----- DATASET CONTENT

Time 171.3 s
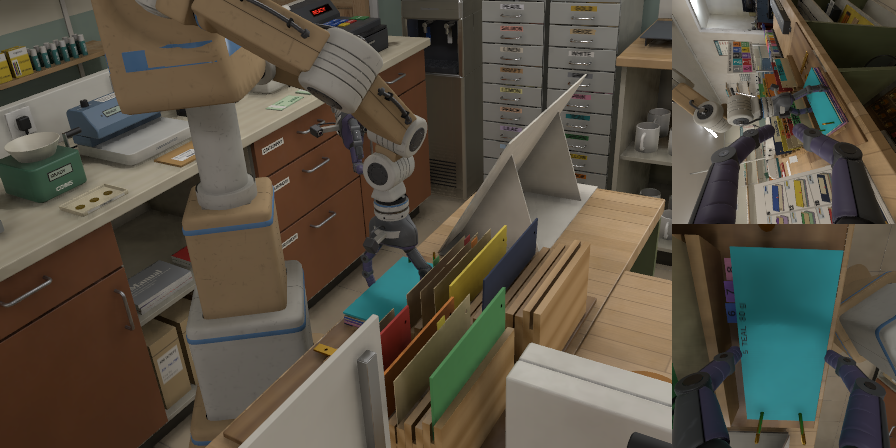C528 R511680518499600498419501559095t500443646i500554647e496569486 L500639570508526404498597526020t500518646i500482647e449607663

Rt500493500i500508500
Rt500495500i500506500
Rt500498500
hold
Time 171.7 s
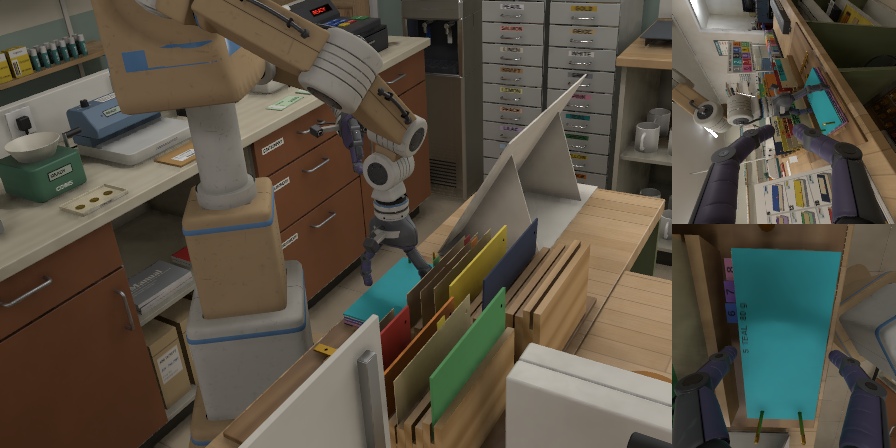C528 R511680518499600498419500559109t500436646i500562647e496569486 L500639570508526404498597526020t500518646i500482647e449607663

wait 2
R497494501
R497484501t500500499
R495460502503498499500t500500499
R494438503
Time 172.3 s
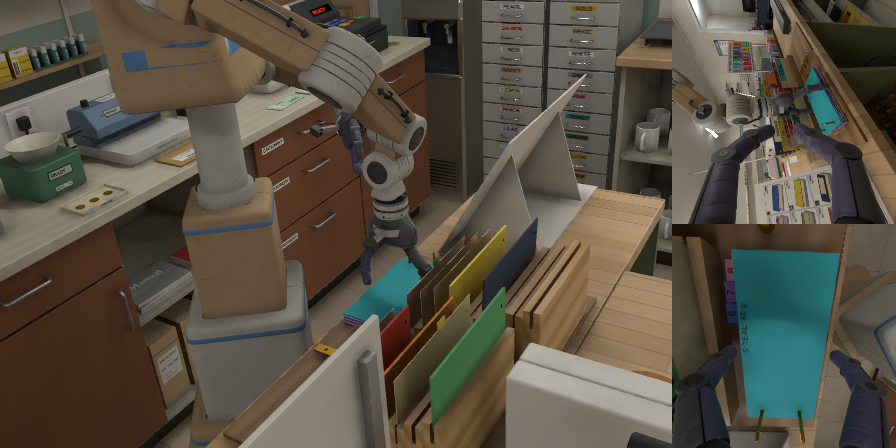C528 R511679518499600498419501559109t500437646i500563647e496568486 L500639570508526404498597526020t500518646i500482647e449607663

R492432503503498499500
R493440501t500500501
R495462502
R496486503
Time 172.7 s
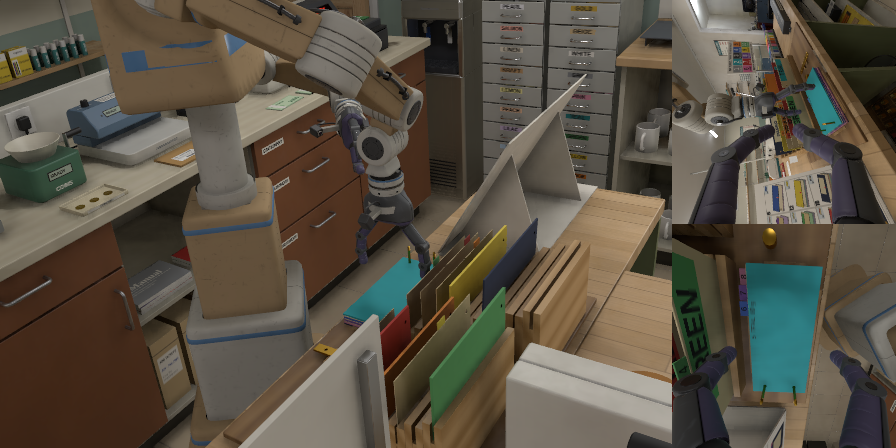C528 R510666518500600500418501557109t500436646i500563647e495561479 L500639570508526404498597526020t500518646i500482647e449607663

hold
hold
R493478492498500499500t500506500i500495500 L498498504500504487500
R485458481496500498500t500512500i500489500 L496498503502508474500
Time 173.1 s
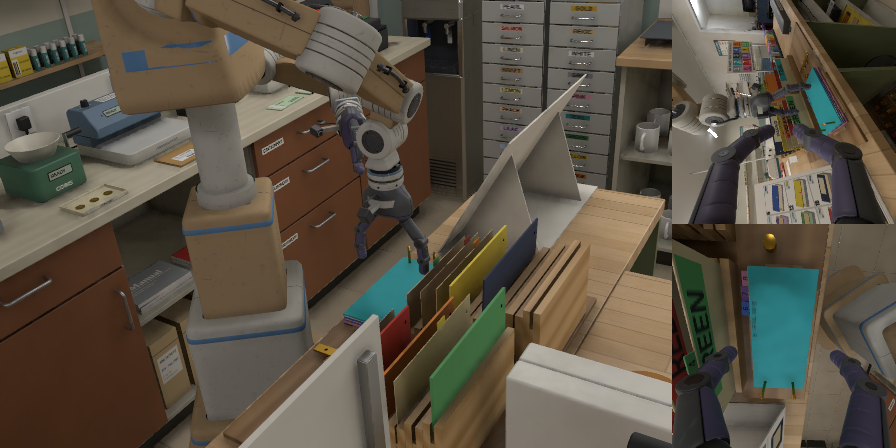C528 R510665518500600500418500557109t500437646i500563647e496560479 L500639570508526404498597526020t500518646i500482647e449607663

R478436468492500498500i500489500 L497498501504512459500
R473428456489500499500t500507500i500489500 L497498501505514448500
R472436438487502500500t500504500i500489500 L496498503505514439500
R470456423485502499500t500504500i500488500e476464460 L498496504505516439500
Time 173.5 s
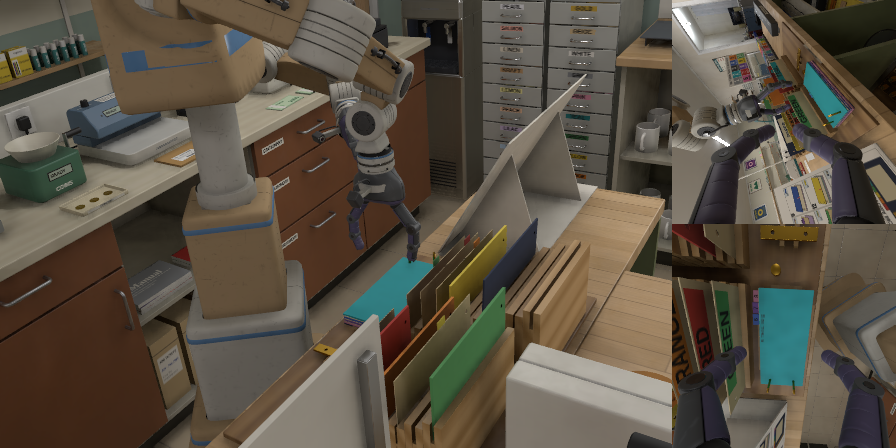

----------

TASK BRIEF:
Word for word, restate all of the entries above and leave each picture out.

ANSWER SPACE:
Time 171.3 s
C528 R511680518499600498419501559095t500443646i500554647e496569486 L500639570508526404498597526020t500518646i500482647e449607663

Rt500493500i500508500
Rt500495500i500506500
Rt500498500
hold
Time 171.7 s
C528 R511680518499600498419500559109t500436646i500562647e496569486 L500639570508526404498597526020t500518646i500482647e449607663

wait 2
R497494501
R497484501t500500499
R495460502503498499500t500500499
R494438503
Time 172.3 s
C528 R511679518499600498419501559109t500437646i500563647e496568486 L500639570508526404498597526020t500518646i500482647e449607663

R492432503503498499500
R493440501t500500501
R495462502
R496486503
Time 172.7 s
C528 R510666518500600500418501557109t500436646i500563647e495561479 L500639570508526404498597526020t500518646i500482647e449607663

hold
hold
R493478492498500499500t500506500i500495500 L498498504500504487500
R485458481496500498500t500512500i500489500 L496498503502508474500
Time 173.1 s
C528 R510665518500600500418500557109t500437646i500563647e496560479 L500639570508526404498597526020t500518646i500482647e449607663

R478436468492500498500i500489500 L497498501504512459500
R473428456489500499500t500507500i500489500 L497498501505514448500
R472436438487502500500t500504500i500489500 L496498503505514439500
R470456423485502499500t500504500i500488500e476464460 L498496504505516439500
Time 173.5 s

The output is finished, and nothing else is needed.